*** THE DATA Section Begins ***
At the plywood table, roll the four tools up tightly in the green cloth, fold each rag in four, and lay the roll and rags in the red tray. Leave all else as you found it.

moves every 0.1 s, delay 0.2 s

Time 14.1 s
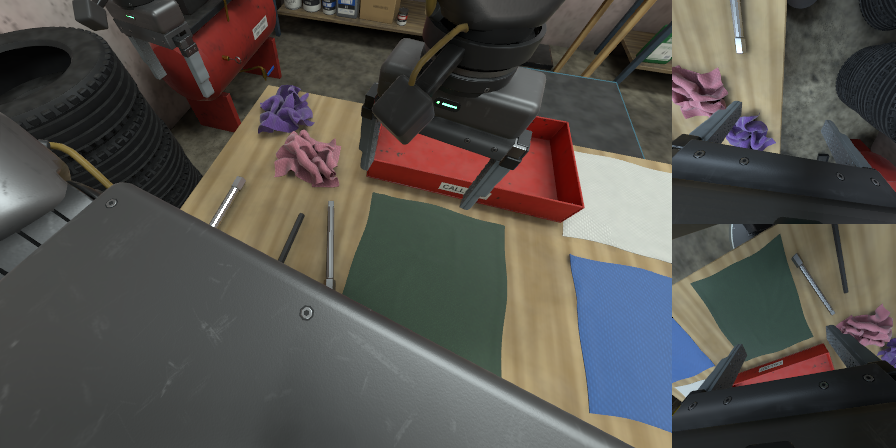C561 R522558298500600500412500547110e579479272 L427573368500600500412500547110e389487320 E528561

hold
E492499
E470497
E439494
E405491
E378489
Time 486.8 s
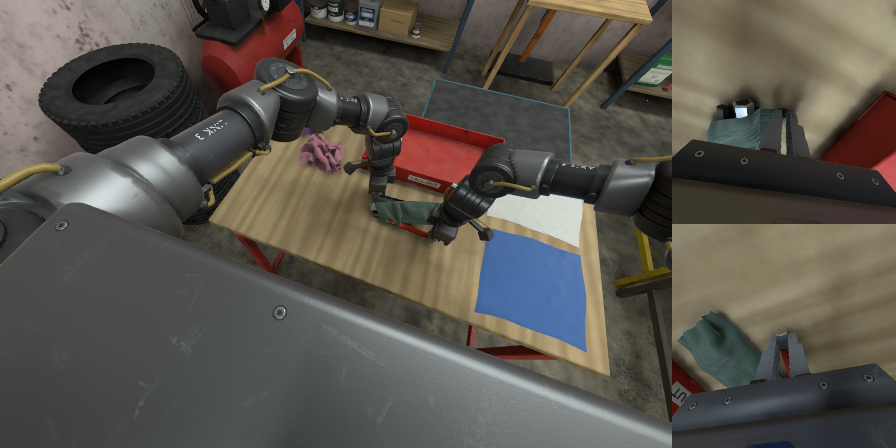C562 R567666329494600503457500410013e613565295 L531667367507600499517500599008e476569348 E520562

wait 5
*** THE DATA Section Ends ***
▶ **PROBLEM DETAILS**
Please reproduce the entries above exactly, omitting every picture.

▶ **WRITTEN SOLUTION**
At the plywood table, roll the four tools up tightly in the green cloth, fold each rag in four, and lay the roll and rags in the red tray. Leave all else as you found it.

moves every 0.1 s, delay 0.2 s

Time 14.1 s
C561 R522558298500600500412500547110e579479272 L427573368500600500412500547110e389487320 E528561

hold
E492499
E470497
E439494
E405491
E378489
Time 486.8 s
C562 R567666329494600503457500410013e613565295 L531667367507600499517500599008e476569348 E520562

wait 5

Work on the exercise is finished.